The Patriot Act also impacted the ATF when Congressman Jim Sensenbrenner (R-WI) inserted a requirement for Senate confirmation of the ATF director in the 2006 reauthorization bill. Bitter fights over gun control have been blamed for delays in appointing a permanent director ever since. Previous acting directors appointed by presidents Bush and Obama were not granted Senate hearings, and Todd Jones, the top federal prosecutor in Minneapolis, Minnesota, was called to fill in after the Operation Fast and Furious gun trafficking scandal forced the previous acting director to resign. In remarks at his swearing-in ceremony, Jones acknowledged the troubled state of the agency on his arrival in 2011. He said, “This ship had run aground and was taking on water.” Jones is credited with stabilizing the bureau and ably managing ATF responses to mass shootings in Aurora, Colorado, and Newtown, Connecticut, and the Boston Marathon bombing. When the National Rifle Association decided not to take a position on Jones, bipartisan support became possible, and Jones was confirmed by a vote of 53 to 42.

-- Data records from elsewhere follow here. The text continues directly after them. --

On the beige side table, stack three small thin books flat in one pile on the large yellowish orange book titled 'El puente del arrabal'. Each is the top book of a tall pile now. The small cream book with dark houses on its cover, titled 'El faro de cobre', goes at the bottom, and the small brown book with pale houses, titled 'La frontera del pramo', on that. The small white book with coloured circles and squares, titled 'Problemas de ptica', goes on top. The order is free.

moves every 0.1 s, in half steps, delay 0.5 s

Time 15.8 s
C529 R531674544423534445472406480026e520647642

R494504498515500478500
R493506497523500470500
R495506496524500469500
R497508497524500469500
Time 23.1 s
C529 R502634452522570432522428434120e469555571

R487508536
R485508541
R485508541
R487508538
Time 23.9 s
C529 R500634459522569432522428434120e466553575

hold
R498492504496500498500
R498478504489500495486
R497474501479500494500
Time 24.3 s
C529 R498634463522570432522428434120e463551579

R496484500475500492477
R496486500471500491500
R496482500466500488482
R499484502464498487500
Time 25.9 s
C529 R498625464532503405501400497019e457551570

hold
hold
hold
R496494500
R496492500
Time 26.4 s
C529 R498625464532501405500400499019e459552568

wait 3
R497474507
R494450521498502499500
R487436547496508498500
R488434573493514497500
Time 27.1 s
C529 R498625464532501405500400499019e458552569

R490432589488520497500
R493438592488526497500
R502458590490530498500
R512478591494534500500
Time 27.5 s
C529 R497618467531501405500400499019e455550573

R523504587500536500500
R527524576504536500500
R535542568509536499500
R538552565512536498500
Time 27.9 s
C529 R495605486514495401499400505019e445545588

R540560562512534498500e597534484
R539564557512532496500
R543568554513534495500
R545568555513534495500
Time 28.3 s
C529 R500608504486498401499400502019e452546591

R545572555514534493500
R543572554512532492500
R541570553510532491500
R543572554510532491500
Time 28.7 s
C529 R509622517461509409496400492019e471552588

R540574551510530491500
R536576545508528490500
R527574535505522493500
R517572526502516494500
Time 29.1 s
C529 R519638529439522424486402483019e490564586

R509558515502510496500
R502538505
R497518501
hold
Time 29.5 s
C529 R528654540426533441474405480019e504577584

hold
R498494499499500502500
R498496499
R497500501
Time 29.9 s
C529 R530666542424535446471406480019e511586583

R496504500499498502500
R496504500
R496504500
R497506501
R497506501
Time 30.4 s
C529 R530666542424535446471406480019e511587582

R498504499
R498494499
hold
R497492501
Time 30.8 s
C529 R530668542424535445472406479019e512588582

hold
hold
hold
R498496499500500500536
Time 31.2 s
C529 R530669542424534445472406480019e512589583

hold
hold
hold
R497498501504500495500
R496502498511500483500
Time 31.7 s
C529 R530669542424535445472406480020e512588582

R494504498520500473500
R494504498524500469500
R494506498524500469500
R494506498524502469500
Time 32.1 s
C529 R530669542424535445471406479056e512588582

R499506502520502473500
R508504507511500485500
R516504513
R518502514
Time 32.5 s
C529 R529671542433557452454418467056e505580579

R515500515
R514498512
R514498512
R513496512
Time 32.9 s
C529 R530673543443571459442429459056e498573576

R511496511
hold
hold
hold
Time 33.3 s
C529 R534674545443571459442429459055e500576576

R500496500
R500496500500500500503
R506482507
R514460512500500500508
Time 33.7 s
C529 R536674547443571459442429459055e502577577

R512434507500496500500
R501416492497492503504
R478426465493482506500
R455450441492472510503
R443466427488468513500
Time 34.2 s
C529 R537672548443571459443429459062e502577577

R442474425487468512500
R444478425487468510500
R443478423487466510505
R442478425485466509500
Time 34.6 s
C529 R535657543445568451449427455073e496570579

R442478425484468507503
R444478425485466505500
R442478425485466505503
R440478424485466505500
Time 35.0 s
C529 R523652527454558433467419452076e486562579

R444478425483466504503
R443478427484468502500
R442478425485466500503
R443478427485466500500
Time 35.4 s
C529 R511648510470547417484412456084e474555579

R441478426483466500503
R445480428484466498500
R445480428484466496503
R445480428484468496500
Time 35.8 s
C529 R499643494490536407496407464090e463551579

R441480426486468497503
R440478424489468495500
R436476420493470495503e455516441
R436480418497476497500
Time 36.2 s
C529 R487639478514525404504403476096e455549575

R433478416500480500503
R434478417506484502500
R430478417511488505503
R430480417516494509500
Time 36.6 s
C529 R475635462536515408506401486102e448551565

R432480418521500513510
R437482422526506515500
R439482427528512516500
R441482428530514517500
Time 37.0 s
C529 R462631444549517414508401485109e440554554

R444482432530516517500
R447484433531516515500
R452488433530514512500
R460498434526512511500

In FY2012, then-acting director Jones led an organization that seized $6.4 million in criminal contraband, initiated criminal investigations in 23,199 firearms cases and conducted compliance inspections 5,390 federal explosives licensees. Director Jones is expected to continue pursuing violent crime prevention and other agency goals outlined in the ATF Strategic Plan for 2010-2016, with a particular focus on explosives detection in the wake of the catastrophic West Texas, fertilizer plant explosion last April.
The director’s top priority in the coming months, however, may be organizational management. At his swearing-in, Jones praised his colleagues for their dedicated efforts but also called for additional training in “the fundamentals” and improved collaboration with local, state and federal partners. In an era of budget squeezes and sequesters, Jones expressed particular concern about the risks of attrition leading to the loss of years of knowledge and experience. Said Jones, “Our ability to contribute to enhancing public safety in communities across the country depends on our ability to ‘get healthy’ as an organization.”